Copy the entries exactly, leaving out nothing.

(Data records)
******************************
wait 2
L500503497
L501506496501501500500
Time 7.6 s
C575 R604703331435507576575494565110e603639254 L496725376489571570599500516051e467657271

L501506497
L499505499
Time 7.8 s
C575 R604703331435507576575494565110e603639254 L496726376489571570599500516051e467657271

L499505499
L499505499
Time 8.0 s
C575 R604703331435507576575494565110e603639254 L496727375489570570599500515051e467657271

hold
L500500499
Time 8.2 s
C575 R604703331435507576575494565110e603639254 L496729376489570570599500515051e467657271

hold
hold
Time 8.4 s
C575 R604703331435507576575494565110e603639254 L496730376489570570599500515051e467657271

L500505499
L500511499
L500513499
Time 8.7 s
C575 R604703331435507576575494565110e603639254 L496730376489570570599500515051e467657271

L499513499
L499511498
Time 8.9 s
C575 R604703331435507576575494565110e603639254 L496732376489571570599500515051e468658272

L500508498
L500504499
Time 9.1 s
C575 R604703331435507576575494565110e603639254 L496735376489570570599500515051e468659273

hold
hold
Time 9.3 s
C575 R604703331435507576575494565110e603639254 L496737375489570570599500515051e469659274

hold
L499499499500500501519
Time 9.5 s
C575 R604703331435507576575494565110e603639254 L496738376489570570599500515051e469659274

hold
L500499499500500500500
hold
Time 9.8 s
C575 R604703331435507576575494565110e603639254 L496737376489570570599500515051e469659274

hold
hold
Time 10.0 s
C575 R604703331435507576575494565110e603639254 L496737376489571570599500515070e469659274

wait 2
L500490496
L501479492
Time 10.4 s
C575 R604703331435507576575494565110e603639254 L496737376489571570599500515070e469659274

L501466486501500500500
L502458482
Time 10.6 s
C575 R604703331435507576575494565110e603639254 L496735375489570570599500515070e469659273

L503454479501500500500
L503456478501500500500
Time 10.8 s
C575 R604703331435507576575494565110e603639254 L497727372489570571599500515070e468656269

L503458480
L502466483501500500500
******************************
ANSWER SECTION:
wait 2
L500503497
L501506496501501500500
Time 7.6 s
C575 R604703331435507576575494565110e603639254 L496725376489571570599500516051e467657271

L501506497
L499505499
Time 7.8 s
C575 R604703331435507576575494565110e603639254 L496726376489571570599500516051e467657271

L499505499
L499505499
Time 8.0 s
C575 R604703331435507576575494565110e603639254 L496727375489570570599500515051e467657271

hold
L500500499
Time 8.2 s
C575 R604703331435507576575494565110e603639254 L496729376489570570599500515051e467657271

hold
hold
Time 8.4 s
C575 R604703331435507576575494565110e603639254 L496730376489570570599500515051e467657271

L500505499
L500511499
L500513499
Time 8.7 s
C575 R604703331435507576575494565110e603639254 L496730376489570570599500515051e467657271

L499513499
L499511498
Time 8.9 s
C575 R604703331435507576575494565110e603639254 L496732376489571570599500515051e468658272

L500508498
L500504499
Time 9.1 s
C575 R604703331435507576575494565110e603639254 L496735376489570570599500515051e468659273

hold
hold
Time 9.3 s
C575 R604703331435507576575494565110e603639254 L496737375489570570599500515051e469659274

hold
L499499499500500501519
Time 9.5 s
C575 R604703331435507576575494565110e603639254 L496738376489570570599500515051e469659274

hold
L500499499500500500500
hold
Time 9.8 s
C575 R604703331435507576575494565110e603639254 L496737376489570570599500515051e469659274

hold
hold
Time 10.0 s
C575 R604703331435507576575494565110e603639254 L496737376489571570599500515070e469659274

wait 2
L500490496
L501479492
Time 10.4 s
C575 R604703331435507576575494565110e603639254 L496737376489571570599500515070e469659274

L501466486501500500500
L502458482
Time 10.6 s
C575 R604703331435507576575494565110e603639254 L496735375489570570599500515070e469659273

L503454479501500500500
L503456478501500500500
Time 10.8 s
C575 R604703331435507576575494565110e603639254 L497727372489570571599500515070e468656269

L503458480
L502466483501500500500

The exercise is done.